Based on a proposed framework for CBEM implementation (CBEM-IF), the study examines three Canadian CBEM case studies: berry pollution monitoring (AB), water quality monitoring (AB, BC, NWT, NT, SK and YT) and caribou monitoring (QC and NL), to evaluate lessons learned and to inform future CNC policy development. This study illustrates how knowledge co-production provides more opportunities for actions in sustainable development and incorporates emotional and spiritual components that entail different conceptualizations of human-nature connectedness. CBEM facilitates the incorporation of ILK and science, engages community members in the monitoring process and produces research outcomes which stakeholders perceive as more legitimate and relevant. CBEM can be a powerful tool in land-use conflict resolution, and it represents an inexpensive approach to monitoring the Arctic and near-
North.
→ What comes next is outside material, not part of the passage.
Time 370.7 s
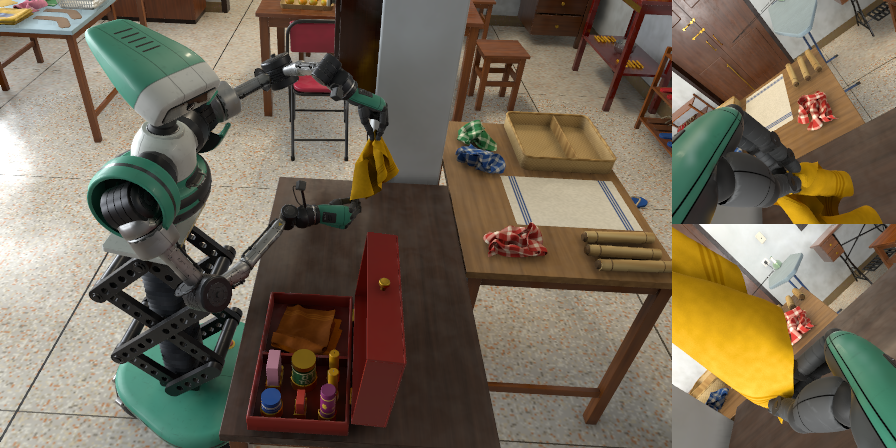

Indigenous leadership, technology incorporation and equal partnership with communities, and availability of institutional guidelines were identified as required to enable the proper implementation of CBEM programs within the CNC. However, certain limitations of CBEM include lack of policy and guidelines; high reliance on volunteers; lack of standardized methods; focus on specific types of a landscape; general issues with TEK incorporation into science; and policy issues due to the incommensurability
of Western science and the ILK epistemologies. Such challenges can be generalized as technical, organizational, financial and environmental issues and can be addressed by applying successful elements from previous international and Canadian CBEM studies. The authors suggest a series of policy recommendations to enable the implementation of CBEM as a means for meaningful incorporation of ILK on sustainable development projects and the CNC.